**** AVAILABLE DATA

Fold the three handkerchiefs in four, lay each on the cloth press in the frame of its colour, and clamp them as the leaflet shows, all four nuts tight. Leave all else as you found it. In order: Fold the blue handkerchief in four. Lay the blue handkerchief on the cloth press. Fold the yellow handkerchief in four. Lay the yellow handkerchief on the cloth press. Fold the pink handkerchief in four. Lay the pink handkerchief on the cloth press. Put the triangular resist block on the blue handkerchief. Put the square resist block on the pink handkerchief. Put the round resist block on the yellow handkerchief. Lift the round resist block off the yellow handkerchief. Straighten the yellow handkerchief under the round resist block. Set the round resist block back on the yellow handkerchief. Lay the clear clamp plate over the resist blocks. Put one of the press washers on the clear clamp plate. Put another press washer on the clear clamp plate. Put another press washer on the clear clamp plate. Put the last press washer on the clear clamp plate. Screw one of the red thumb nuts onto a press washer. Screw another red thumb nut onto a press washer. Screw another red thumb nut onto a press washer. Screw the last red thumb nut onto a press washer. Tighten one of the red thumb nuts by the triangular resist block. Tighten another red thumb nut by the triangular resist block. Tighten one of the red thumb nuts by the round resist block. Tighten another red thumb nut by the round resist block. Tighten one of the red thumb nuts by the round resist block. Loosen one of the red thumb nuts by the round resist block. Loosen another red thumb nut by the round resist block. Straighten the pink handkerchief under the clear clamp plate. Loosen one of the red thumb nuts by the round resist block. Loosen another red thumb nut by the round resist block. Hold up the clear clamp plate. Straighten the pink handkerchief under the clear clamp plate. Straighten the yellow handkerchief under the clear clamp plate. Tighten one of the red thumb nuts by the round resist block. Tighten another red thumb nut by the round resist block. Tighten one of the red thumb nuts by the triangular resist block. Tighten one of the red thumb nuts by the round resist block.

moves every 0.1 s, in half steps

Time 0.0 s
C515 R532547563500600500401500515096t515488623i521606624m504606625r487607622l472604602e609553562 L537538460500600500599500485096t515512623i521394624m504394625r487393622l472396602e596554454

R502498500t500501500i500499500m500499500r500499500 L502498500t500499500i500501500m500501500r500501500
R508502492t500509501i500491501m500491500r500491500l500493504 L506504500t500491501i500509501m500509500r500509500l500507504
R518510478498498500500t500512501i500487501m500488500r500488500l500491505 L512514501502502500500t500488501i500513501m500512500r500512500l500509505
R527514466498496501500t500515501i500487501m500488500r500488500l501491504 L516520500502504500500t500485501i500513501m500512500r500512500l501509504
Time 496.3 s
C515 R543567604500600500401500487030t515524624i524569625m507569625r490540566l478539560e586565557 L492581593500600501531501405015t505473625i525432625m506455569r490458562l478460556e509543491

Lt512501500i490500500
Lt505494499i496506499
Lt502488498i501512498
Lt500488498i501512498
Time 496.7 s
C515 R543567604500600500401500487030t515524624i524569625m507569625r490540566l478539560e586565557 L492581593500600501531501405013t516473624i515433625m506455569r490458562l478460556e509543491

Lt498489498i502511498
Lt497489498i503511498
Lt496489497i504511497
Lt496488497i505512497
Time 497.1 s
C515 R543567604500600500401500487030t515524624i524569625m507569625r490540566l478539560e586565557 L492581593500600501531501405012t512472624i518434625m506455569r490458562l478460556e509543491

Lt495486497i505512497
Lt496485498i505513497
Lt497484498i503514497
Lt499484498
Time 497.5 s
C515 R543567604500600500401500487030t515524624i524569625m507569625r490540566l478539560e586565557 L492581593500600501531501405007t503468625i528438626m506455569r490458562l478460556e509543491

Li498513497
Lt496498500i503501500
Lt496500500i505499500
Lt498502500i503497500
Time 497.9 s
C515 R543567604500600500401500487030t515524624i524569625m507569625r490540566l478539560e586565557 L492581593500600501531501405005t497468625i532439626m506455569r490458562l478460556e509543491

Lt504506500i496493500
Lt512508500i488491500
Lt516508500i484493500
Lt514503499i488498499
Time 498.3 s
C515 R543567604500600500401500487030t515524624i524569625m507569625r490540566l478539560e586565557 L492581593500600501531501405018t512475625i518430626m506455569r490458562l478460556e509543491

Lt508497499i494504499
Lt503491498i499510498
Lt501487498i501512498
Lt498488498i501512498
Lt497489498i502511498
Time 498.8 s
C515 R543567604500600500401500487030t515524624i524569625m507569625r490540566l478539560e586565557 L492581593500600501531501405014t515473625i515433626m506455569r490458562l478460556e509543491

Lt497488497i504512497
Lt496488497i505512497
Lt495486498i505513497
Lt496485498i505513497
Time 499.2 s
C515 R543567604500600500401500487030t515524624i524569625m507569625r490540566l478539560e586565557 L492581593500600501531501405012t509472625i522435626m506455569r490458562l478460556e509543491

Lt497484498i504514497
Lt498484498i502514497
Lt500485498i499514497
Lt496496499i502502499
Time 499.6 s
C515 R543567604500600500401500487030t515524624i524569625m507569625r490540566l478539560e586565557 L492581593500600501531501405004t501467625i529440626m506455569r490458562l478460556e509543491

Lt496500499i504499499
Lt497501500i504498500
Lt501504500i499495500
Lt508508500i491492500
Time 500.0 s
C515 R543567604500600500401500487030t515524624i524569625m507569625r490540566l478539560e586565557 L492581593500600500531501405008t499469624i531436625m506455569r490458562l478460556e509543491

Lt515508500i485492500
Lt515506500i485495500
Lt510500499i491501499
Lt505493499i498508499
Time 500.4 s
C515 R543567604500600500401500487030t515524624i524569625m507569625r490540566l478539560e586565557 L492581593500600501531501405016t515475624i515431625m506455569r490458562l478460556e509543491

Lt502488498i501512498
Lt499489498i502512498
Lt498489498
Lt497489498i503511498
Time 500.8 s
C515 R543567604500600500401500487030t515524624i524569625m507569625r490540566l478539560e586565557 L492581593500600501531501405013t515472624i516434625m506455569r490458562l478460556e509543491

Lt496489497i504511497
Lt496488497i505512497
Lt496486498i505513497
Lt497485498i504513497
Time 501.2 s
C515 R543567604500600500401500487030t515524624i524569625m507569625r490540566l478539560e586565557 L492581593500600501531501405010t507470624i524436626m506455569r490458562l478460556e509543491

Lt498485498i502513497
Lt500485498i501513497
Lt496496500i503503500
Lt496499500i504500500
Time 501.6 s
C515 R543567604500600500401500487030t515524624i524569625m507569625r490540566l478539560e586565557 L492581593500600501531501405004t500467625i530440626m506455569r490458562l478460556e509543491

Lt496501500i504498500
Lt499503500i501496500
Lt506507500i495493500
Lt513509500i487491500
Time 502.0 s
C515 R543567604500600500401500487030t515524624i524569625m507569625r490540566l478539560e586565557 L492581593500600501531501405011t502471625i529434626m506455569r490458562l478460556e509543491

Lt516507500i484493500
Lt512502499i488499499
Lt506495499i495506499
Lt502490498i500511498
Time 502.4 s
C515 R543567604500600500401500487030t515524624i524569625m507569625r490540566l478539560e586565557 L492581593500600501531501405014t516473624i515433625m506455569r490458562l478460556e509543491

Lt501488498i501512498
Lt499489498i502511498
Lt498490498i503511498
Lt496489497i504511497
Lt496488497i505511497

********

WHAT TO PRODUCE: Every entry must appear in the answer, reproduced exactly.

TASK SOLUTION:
Fold the three handkerchiefs in four, lay each on the cloth press in the frame of its colour, and clamp them as the leaflet shows, all four nuts tight. Leave all else as you found it. In order: Fold the blue handkerchief in four. Lay the blue handkerchief on the cloth press. Fold the yellow handkerchief in four. Lay the yellow handkerchief on the cloth press. Fold the pink handkerchief in four. Lay the pink handkerchief on the cloth press. Put the triangular resist block on the blue handkerchief. Put the square resist block on the pink handkerchief. Put the round resist block on the yellow handkerchief. Lift the round resist block off the yellow handkerchief. Straighten the yellow handkerchief under the round resist block. Set the round resist block back on the yellow handkerchief. Lay the clear clamp plate over the resist blocks. Put one of the press washers on the clear clamp plate. Put another press washer on the clear clamp plate. Put another press washer on the clear clamp plate. Put the last press washer on the clear clamp plate. Screw one of the red thumb nuts onto a press washer. Screw another red thumb nut onto a press washer. Screw another red thumb nut onto a press washer. Screw the last red thumb nut onto a press washer. Tighten one of the red thumb nuts by the triangular resist block. Tighten another red thumb nut by the triangular resist block. Tighten one of the red thumb nuts by the round resist block. Tighten another red thumb nut by the round resist block. Tighten one of the red thumb nuts by the round resist block. Loosen one of the red thumb nuts by the round resist block. Loosen another red thumb nut by the round resist block. Straighten the pink handkerchief under the clear clamp plate. Loosen one of the red thumb nuts by the round resist block. Loosen another red thumb nut by the round resist block. Hold up the clear clamp plate. Straighten the pink handkerchief under the clear clamp plate. Straighten the yellow handkerchief under the clear clamp plate. Tighten one of the red thumb nuts by the round resist block. Tighten another red thumb nut by the round resist block. Tighten one of the red thumb nuts by the triangular resist block. Tighten one of the red thumb nuts by the round resist block.

moves every 0.1 s, in half steps

Time 0.0 s
C515 R532547563500600500401500515096t515488623i521606624m504606625r487607622l472604602e609553562 L537538460500600500599500485096t515512623i521394624m504394625r487393622l472396602e596554454

R502498500t500501500i500499500m500499500r500499500 L502498500t500499500i500501500m500501500r500501500
R508502492t500509501i500491501m500491500r500491500l500493504 L506504500t500491501i500509501m500509500r500509500l500507504
R518510478498498500500t500512501i500487501m500488500r500488500l500491505 L512514501502502500500t500488501i500513501m500512500r500512500l500509505
R527514466498496501500t500515501i500487501m500488500r500488500l501491504 L516520500502504500500t500485501i500513501m500512500r500512500l501509504
Time 496.3 s
C515 R543567604500600500401500487030t515524624i524569625m507569625r490540566l478539560e586565557 L492581593500600501531501405015t505473625i525432625m506455569r490458562l478460556e509543491

Lt512501500i490500500
Lt505494499i496506499
Lt502488498i501512498
Lt500488498i501512498
Time 496.7 s
C515 R543567604500600500401500487030t515524624i524569625m507569625r490540566l478539560e586565557 L492581593500600501531501405013t516473624i515433625m506455569r490458562l478460556e509543491

Lt498489498i502511498
Lt497489498i503511498
Lt496489497i504511497
Lt496488497i505512497
Time 497.1 s
C515 R543567604500600500401500487030t515524624i524569625m507569625r490540566l478539560e586565557 L492581593500600501531501405012t512472624i518434625m506455569r490458562l478460556e509543491

Lt495486497i505512497
Lt496485498i505513497
Lt497484498i503514497
Lt499484498
Time 497.5 s
C515 R543567604500600500401500487030t515524624i524569625m507569625r490540566l478539560e586565557 L492581593500600501531501405007t503468625i528438626m506455569r490458562l478460556e509543491

Li498513497
Lt496498500i503501500
Lt496500500i505499500
Lt498502500i503497500
Time 497.9 s
C515 R543567604500600500401500487030t515524624i524569625m507569625r490540566l478539560e586565557 L492581593500600501531501405005t497468625i532439626m506455569r490458562l478460556e509543491

Lt504506500i496493500
Lt512508500i488491500
Lt516508500i484493500
Lt514503499i488498499
Time 498.3 s
C515 R543567604500600500401500487030t515524624i524569625m507569625r490540566l478539560e586565557 L492581593500600501531501405018t512475625i518430626m506455569r490458562l478460556e509543491

Lt508497499i494504499
Lt503491498i499510498
Lt501487498i501512498
Lt498488498i501512498
Lt497489498i502511498
Time 498.8 s
C515 R543567604500600500401500487030t515524624i524569625m507569625r490540566l478539560e586565557 L492581593500600501531501405014t515473625i515433626m506455569r490458562l478460556e509543491

Lt497488497i504512497
Lt496488497i505512497
Lt495486498i505513497
Lt496485498i505513497
Time 499.2 s
C515 R543567604500600500401500487030t515524624i524569625m507569625r490540566l478539560e586565557 L492581593500600501531501405012t509472625i522435626m506455569r490458562l478460556e509543491

Lt497484498i504514497
Lt498484498i502514497
Lt500485498i499514497
Lt496496499i502502499
Time 499.6 s
C515 R543567604500600500401500487030t515524624i524569625m507569625r490540566l478539560e586565557 L492581593500600501531501405004t501467625i529440626m506455569r490458562l478460556e509543491

Lt496500499i504499499
Lt497501500i504498500
Lt501504500i499495500
Lt508508500i491492500
Time 500.0 s
C515 R543567604500600500401500487030t515524624i524569625m507569625r490540566l478539560e586565557 L492581593500600500531501405008t499469624i531436625m506455569r490458562l478460556e509543491

Lt515508500i485492500
Lt515506500i485495500
Lt510500499i491501499
Lt505493499i498508499
Time 500.4 s
C515 R543567604500600500401500487030t515524624i524569625m507569625r490540566l478539560e586565557 L492581593500600501531501405016t515475624i515431625m506455569r490458562l478460556e509543491

Lt502488498i501512498
Lt499489498i502512498
Lt498489498
Lt497489498i503511498
Time 500.8 s
C515 R543567604500600500401500487030t515524624i524569625m507569625r490540566l478539560e586565557 L492581593500600501531501405013t515472624i516434625m506455569r490458562l478460556e509543491

Lt496489497i504511497
Lt496488497i505512497
Lt496486498i505513497
Lt497485498i504513497
Time 501.2 s
C515 R543567604500600500401500487030t515524624i524569625m507569625r490540566l478539560e586565557 L492581593500600501531501405010t507470624i524436626m506455569r490458562l478460556e509543491

Lt498485498i502513497
Lt500485498i501513497
Lt496496500i503503500
Lt496499500i504500500
Time 501.6 s
C515 R543567604500600500401500487030t515524624i524569625m507569625r490540566l478539560e586565557 L492581593500600501531501405004t500467625i530440626m506455569r490458562l478460556e509543491

Lt496501500i504498500
Lt499503500i501496500
Lt506507500i495493500
Lt513509500i487491500
Time 502.0 s
C515 R543567604500600500401500487030t515524624i524569625m507569625r490540566l478539560e586565557 L492581593500600501531501405011t502471625i529434626m506455569r490458562l478460556e509543491

Lt516507500i484493500
Lt512502499i488499499
Lt506495499i495506499
Lt502490498i500511498
Time 502.4 s
C515 R543567604500600500401500487030t515524624i524569625m507569625r490540566l478539560e586565557 L492581593500600501531501405014t516473624i515433625m506455569r490458562l478460556e509543491

Lt501488498i501512498
Lt499489498i502511498
Lt498490498i503511498
Lt496489497i504511497
Lt496488497i505511497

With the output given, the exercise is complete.